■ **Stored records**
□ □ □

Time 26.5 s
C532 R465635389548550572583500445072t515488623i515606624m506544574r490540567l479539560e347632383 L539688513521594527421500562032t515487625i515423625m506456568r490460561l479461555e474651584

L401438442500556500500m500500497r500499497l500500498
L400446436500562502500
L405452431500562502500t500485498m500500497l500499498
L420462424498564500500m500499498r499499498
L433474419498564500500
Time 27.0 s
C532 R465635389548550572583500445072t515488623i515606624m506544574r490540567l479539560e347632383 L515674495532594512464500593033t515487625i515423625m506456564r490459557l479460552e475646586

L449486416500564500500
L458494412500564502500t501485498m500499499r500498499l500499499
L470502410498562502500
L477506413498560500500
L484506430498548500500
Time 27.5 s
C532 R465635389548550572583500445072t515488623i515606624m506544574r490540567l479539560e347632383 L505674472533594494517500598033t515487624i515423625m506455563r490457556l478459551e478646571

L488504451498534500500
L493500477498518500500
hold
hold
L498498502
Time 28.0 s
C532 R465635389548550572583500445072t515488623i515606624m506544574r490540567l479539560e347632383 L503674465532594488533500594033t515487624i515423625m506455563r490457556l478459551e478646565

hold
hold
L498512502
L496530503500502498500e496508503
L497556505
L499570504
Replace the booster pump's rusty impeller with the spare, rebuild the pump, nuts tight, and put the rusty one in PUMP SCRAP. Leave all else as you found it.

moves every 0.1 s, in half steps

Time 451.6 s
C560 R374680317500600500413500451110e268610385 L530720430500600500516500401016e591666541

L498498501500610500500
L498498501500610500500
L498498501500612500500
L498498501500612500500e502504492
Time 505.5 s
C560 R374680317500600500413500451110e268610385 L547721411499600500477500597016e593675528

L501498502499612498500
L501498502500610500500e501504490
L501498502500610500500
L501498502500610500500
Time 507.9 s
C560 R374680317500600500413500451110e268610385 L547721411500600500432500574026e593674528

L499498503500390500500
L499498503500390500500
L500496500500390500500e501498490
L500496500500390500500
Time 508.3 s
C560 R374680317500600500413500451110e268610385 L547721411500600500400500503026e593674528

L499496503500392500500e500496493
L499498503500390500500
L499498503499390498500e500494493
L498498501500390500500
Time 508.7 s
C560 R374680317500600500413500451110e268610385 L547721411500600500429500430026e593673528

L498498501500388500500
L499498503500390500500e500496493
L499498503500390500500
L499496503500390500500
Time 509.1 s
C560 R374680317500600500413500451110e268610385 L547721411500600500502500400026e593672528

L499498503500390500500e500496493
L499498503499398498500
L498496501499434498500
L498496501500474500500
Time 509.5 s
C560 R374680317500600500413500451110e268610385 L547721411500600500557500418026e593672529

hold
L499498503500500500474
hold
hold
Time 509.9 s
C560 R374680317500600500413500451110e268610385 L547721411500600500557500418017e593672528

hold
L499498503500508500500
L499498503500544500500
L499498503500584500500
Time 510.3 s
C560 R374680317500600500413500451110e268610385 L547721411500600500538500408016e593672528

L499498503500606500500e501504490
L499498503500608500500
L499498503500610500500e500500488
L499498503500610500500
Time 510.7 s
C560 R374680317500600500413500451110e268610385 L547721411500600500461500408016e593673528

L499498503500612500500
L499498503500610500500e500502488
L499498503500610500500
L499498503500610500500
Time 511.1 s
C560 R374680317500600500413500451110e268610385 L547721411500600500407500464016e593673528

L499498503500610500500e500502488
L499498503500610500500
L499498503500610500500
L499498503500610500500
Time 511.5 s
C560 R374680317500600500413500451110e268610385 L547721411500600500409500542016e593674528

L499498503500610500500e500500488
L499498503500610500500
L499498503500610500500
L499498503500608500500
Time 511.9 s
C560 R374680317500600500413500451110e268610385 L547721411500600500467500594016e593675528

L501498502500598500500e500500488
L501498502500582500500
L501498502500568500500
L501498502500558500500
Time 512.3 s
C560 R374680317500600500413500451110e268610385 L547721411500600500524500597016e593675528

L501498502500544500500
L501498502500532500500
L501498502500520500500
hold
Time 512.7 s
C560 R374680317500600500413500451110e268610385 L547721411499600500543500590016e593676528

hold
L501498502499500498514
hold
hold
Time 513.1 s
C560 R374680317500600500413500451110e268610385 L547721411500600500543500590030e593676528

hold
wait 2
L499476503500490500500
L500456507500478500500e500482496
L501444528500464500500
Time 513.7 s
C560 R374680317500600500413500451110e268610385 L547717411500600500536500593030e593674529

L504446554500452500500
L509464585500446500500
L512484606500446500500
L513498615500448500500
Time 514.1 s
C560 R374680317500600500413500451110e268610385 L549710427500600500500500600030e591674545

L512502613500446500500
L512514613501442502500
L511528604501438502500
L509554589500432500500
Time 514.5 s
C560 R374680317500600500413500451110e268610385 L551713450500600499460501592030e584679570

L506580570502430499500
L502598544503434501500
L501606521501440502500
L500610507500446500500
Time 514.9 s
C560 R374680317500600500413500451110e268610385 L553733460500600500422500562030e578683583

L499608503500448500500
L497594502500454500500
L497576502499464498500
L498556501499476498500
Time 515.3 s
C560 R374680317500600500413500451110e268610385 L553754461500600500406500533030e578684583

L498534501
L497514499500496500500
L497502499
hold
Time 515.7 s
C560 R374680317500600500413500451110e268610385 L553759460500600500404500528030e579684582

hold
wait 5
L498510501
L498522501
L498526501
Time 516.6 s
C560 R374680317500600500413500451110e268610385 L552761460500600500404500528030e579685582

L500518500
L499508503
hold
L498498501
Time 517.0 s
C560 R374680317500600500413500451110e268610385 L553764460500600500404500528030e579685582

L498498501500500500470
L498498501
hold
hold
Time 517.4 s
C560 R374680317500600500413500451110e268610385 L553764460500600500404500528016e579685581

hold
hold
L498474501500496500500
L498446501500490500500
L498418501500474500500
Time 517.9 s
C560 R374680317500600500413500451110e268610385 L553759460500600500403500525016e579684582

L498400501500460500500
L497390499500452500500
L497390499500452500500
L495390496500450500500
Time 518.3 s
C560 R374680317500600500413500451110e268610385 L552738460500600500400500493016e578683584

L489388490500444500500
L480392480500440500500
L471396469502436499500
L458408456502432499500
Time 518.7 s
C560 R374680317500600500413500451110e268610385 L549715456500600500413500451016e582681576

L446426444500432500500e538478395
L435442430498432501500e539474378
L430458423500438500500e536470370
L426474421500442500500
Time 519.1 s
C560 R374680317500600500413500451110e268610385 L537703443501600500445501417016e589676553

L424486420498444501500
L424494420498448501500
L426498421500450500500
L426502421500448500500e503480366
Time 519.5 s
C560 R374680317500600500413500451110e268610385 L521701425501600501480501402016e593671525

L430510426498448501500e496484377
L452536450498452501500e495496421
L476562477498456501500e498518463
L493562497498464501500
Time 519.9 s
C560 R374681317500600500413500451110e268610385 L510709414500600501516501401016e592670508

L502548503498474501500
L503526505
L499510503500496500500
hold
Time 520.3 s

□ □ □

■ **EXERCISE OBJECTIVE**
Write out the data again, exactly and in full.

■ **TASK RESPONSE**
Time 26.5 s
C532 R465635389548550572583500445072t515488623i515606624m506544574r490540567l479539560e347632383 L539688513521594527421500562032t515487625i515423625m506456568r490460561l479461555e474651584

L401438442500556500500m500500497r500499497l500500498
L400446436500562502500
L405452431500562502500t500485498m500500497l500499498
L420462424498564500500m500499498r499499498
L433474419498564500500
Time 27.0 s
C532 R465635389548550572583500445072t515488623i515606624m506544574r490540567l479539560e347632383 L515674495532594512464500593033t515487625i515423625m506456564r490459557l479460552e475646586

L449486416500564500500
L458494412500564502500t501485498m500499499r500498499l500499499
L470502410498562502500
L477506413498560500500
L484506430498548500500
Time 27.5 s
C532 R465635389548550572583500445072t515488623i515606624m506544574r490540567l479539560e347632383 L505674472533594494517500598033t515487624i515423625m506455563r490457556l478459551e478646571

L488504451498534500500
L493500477498518500500
hold
hold
L498498502
Time 28.0 s
C532 R465635389548550572583500445072t515488623i515606624m506544574r490540567l479539560e347632383 L503674465532594488533500594033t515487624i515423625m506455563r490457556l478459551e478646565

hold
hold
L498512502
L496530503500502498500e496508503
L497556505
L499570504
Replace the booster pump's rusty impeller with the spare, rebuild the pump, nuts tight, and put the rusty one in PUMP SCRAP. Leave all else as you found it.

moves every 0.1 s, in half steps

Time 451.6 s
C560 R374680317500600500413500451110e268610385 L530720430500600500516500401016e591666541

L498498501500610500500
L498498501500610500500
L498498501500612500500
L498498501500612500500e502504492
Time 505.5 s
C560 R374680317500600500413500451110e268610385 L547721411499600500477500597016e593675528

L501498502499612498500
L501498502500610500500e501504490
L501498502500610500500
L501498502500610500500
Time 507.9 s
C560 R374680317500600500413500451110e268610385 L547721411500600500432500574026e593674528

L499498503500390500500
L499498503500390500500
L500496500500390500500e501498490
L500496500500390500500
Time 508.3 s
C560 R374680317500600500413500451110e268610385 L547721411500600500400500503026e593674528

L499496503500392500500e500496493
L499498503500390500500
L499498503499390498500e500494493
L498498501500390500500
Time 508.7 s
C560 R374680317500600500413500451110e268610385 L547721411500600500429500430026e593673528

L498498501500388500500
L499498503500390500500e500496493
L499498503500390500500
L499496503500390500500
Time 509.1 s
C560 R374680317500600500413500451110e268610385 L547721411500600500502500400026e593672528

L499498503500390500500e500496493
L499498503499398498500
L498496501499434498500
L498496501500474500500
Time 509.5 s
C560 R374680317500600500413500451110e268610385 L547721411500600500557500418026e593672529

hold
L499498503500500500474
hold
hold
Time 509.9 s
C560 R374680317500600500413500451110e268610385 L547721411500600500557500418017e593672528

hold
L499498503500508500500
L499498503500544500500
L499498503500584500500
Time 510.3 s
C560 R374680317500600500413500451110e268610385 L547721411500600500538500408016e593672528

L499498503500606500500e501504490
L499498503500608500500
L499498503500610500500e500500488
L499498503500610500500
Time 510.7 s
C560 R374680317500600500413500451110e268610385 L547721411500600500461500408016e593673528

L499498503500612500500
L499498503500610500500e500502488
L499498503500610500500
L499498503500610500500
Time 511.1 s
C560 R374680317500600500413500451110e268610385 L547721411500600500407500464016e593673528

L499498503500610500500e500502488
L499498503500610500500
L499498503500610500500
L499498503500610500500
Time 511.5 s
C560 R374680317500600500413500451110e268610385 L547721411500600500409500542016e593674528

L499498503500610500500e500500488
L499498503500610500500
L499498503500610500500
L499498503500608500500
Time 511.9 s
C560 R374680317500600500413500451110e268610385 L547721411500600500467500594016e593675528

L501498502500598500500e500500488
L501498502500582500500
L501498502500568500500
L501498502500558500500
Time 512.3 s
C560 R374680317500600500413500451110e268610385 L547721411500600500524500597016e593675528

L501498502500544500500
L501498502500532500500
L501498502500520500500
hold
Time 512.7 s
C560 R374680317500600500413500451110e268610385 L547721411499600500543500590016e593676528

hold
L501498502499500498514
hold
hold
Time 513.1 s
C560 R374680317500600500413500451110e268610385 L547721411500600500543500590030e593676528

hold
wait 2
L499476503500490500500
L500456507500478500500e500482496
L501444528500464500500
Time 513.7 s
C560 R374680317500600500413500451110e268610385 L547717411500600500536500593030e593674529

L504446554500452500500
L509464585500446500500
L512484606500446500500
L513498615500448500500
Time 514.1 s
C560 R374680317500600500413500451110e268610385 L549710427500600500500500600030e591674545

L512502613500446500500
L512514613501442502500
L511528604501438502500
L509554589500432500500
Time 514.5 s
C560 R374680317500600500413500451110e268610385 L551713450500600499460501592030e584679570

L506580570502430499500
L502598544503434501500
L501606521501440502500
L500610507500446500500
Time 514.9 s
C560 R374680317500600500413500451110e268610385 L553733460500600500422500562030e578683583

L499608503500448500500
L497594502500454500500
L497576502499464498500
L498556501499476498500
Time 515.3 s
C560 R374680317500600500413500451110e268610385 L553754461500600500406500533030e578684583

L498534501
L497514499500496500500
L497502499
hold
Time 515.7 s
C560 R374680317500600500413500451110e268610385 L553759460500600500404500528030e579684582

hold
wait 5
L498510501
L498522501
L498526501
Time 516.6 s
C560 R374680317500600500413500451110e268610385 L552761460500600500404500528030e579685582

L500518500
L499508503
hold
L498498501
Time 517.0 s
C560 R374680317500600500413500451110e268610385 L553764460500600500404500528030e579685582

L498498501500500500470
L498498501
hold
hold
Time 517.4 s
C560 R374680317500600500413500451110e268610385 L553764460500600500404500528016e579685581

hold
hold
L498474501500496500500
L498446501500490500500
L498418501500474500500
Time 517.9 s
C560 R374680317500600500413500451110e268610385 L553759460500600500403500525016e579684582

L498400501500460500500
L497390499500452500500
L497390499500452500500
L495390496500450500500
Time 518.3 s
C560 R374680317500600500413500451110e268610385 L552738460500600500400500493016e578683584

L489388490500444500500
L480392480500440500500
L471396469502436499500
L458408456502432499500
Time 518.7 s
C560 R374680317500600500413500451110e268610385 L549715456500600500413500451016e582681576

L446426444500432500500e538478395
L435442430498432501500e539474378
L430458423500438500500e536470370
L426474421500442500500
Time 519.1 s
C560 R374680317500600500413500451110e268610385 L537703443501600500445501417016e589676553

L424486420498444501500
L424494420498448501500
L426498421500450500500
L426502421500448500500e503480366
Time 519.5 s
C560 R374680317500600500413500451110e268610385 L521701425501600501480501402016e593671525

L430510426498448501500e496484377
L452536450498452501500e495496421
L476562477498456501500e498518463
L493562497498464501500
Time 519.9 s
C560 R374681317500600500413500451110e268610385 L510709414500600501516501401016e592670508

L502548503498474501500
L503526505
L499510503500496500500
hold
Time 520.3 s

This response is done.